Cuando llegó Benítez al Madrid, Zidane se apartó de la escena y muchos, cómo no, dudaron (ay las dudas) de su papel desde entonces. El técnico francés siguió puliendo su formación mientras era asesor del presidente, encargo que nunca dejó de cumplir estuviera o no presente; fuera oficial su apoyo o informal. Florentino era el que tenía más fe en Zizou. Por eso, tras 18 jornadas grises en la temporada 2015-16, donde el Madrid caminaba con una irregularidad desesperante (0-4 del Barça en el Bernabéu con Messi en el banquillo), el club decidió dar un paso que muchos no entendieron. El Madrid acababa de empatar en Mestalla con una buena imagen y venía de golear a la Real (3-1) y al Rayo (10-2), pero al menor tropiezo el presidente tenía clara su jugada. Benítez fuera. Llegó Zidane, entre dudas, y las despejó de un plumazo. En el banquillo se manejó con la solvencia que ahora ha confirmado: contando con todos, tomando decisiones de enjundia y poniendo once hombres y no once nombres. En la sala de prensa se comportó con una solvencia desconocida: afable, ajeno a las polémicas, con una calma y una sonrisa contagiosas. Trajo el equilibrio y la calma con el río bien revuelto. Y así, formando una familia con más hambre que fútbol, ganó la Undécima, sin importarle que se hablaba despectivamente más de su flor que de su pizarra.

Ziiiiibuena

Pero su verdadero examen llegó esta temporada. Empezaba desde el inicio, con el efecto motivador ya disuelto por el tiempo y con la responsabilidad de gestionar un grupo al que se le perdonó todo por la Champions pero del que heredó varios marrones que consiguió templar en primera instancia hasta que se pudieran solucionar. La nueva obsesión era la Liga y, por tanto, tenía la misión de concienciar y convencer a la plantilla de que al reto obligado de cada año de Europa había que unir ahora el de un campeonato añorado. No valía ser buenos en las eliminatorias sino que había que ser los mejores cada tres días. Lo logró. Necesitaba a todos y todos le respondieron. El Madrid consiguió la Liga tras algunas dudas (siempre las dudas) por pinchazos incomprensibles o por el empeño de Messi (2-3) y, para colmo, lo bordó con esta Champions con un golpe en la mesa (1-4).

El primer día de Zidane con el Madrid (5-0 al Depor) el 9 de enero de 2016 ya dio el primer aviso de su personalidad. Del once de Benítez en el partido previo se cayeron Danilo y Kovacic para dar cabida a Carvajal e Isco, dos de los pilares de este Madrid. Su primer equipo fue Keylor, Carvajal, Pepe, Ramos, Marcelo; Kroos, Modric, Isco; Bale, Benzema y Cristiano. Desde ese momento no hizo caso de rumores y dio plenos poderes a Keylor, confirmó a Carvajal hasta convertirlo en el mejor lateral del momento, supo atreverse con Casemiro como ancla en las buenas y en las malas y no sólo como proyecto o parche, como hizo Benítez, que lo quitó contra su voluntad al primer tropiezo con él al mando. Zidane también supo repartir minutos, tener enchufados a Lucas Vázquez, Asensio y Morata, poner las pilas al personal en el apartado físico y demostrar valentía para sentar a James (80 millones de euros), para dosificar a Cristiano y para romper definitivamente un 4-3-3 que descosía al equipo. Con el 4-4-2, dio solidez al equipo y ofreció a Isco el lugar que le correspondía hasta lograr cambiar su intención de irse por sus ansias de renovar. Parecía que Zidane no hacía nada y en realidad lo estaba haciendo todo.

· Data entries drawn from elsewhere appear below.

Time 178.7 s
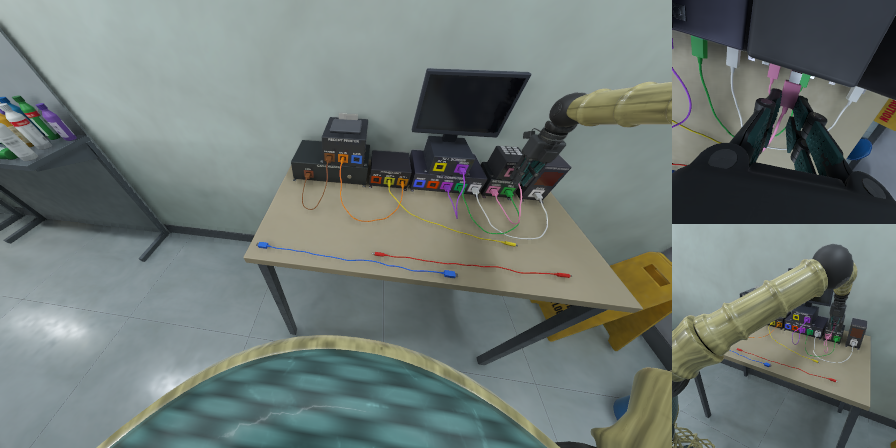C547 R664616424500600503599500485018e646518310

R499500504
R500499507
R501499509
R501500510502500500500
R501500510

Zidane ha acabado en su último once con sólo dos modificaciones del que eligió para estrenarse: salvo Varane y Casemiro, el resto fueron los mismos. Lo que realmente ha cambiado es la mentalidad. Este Madrid camina firme hacia el futuro. Las dudas ya no apuntan al banquillo. Ahora éstas se sitúan justo enfrente. Son para el rival. Y ése es el gran mérito de Zidane, que despejó la gran incógnita pese a tener un año más de contrato (”está claro, me quedo”). ¿Alguien seguirá siendo capaz de dudar de su valía? Viendo como le abrazaban anoche entregados hasta los suplentes más suplentes, y escuchando incluso a Morata con ganas de continuar, la respuesta parece cantada. La única duda con el técnico es cuántas copas más va a levantar.